Patients in California and around the country who undergo surgical procedures in low-volume hospitals are more likely to die or encounter complications than patients who are operated on in busier medical facilities. This was the conclusion reached by researchers from U.S. New & World Report after they studied the outcomes of patients who underwent 10 common surgical procedures in both high-volume and low-volume hospitals. The procedures included heart operations, hip and knee replacements and bariatric staple surgery.

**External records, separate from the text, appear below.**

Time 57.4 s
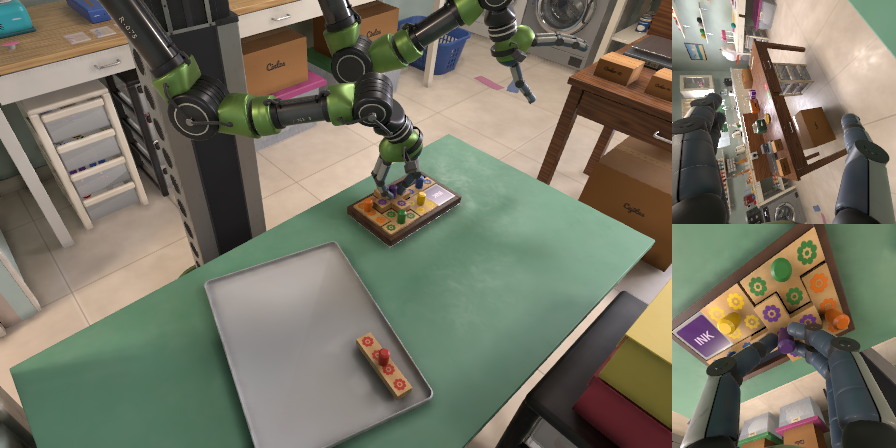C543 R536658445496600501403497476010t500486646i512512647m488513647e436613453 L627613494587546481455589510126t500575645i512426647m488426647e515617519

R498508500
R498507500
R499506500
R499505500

The link between surgical mistakes and hospitals with low surgical volumes was first reported by the New England Journal of Medicine in 1979. Patient outcomes in low-volume hospitals are poorer because surgeons who lack practice or experience are more likely to make mistakes. Most low-volume hospitals are located in sparsely populated areas, and their surgeons lack experience because they perform so few surgical procedures.
Health systems set minimum standards
Surgical errors can cost hospitals a lot of money, which may be why three of the nation’s largest health systems have recently introduced experience standards for both hospitals and surgeons. Under these standards, only surgeons and hospitals that have performed a certain number of procedures will be authorized to operate on patients. About 10 million Americans undergo the procedures studied by U.S. New & World report each year, and about 250,000 of them are operated on in low-volume hospitals. Experts believe that more than 1,300 lives would be saved each year if all hospitals introduced experience standards.
Hospitals and doctors have known that surgical errors are more common in low-volume hospitals for decades, but the issue has received little coverage from the mainstream media. U.S. News & World Report conducted its research while developing a new ratings system that will evaluate hospitals based on patient outcomes. Health systems may be implementing changes after years of inaction because they are worried about this kind of transparency.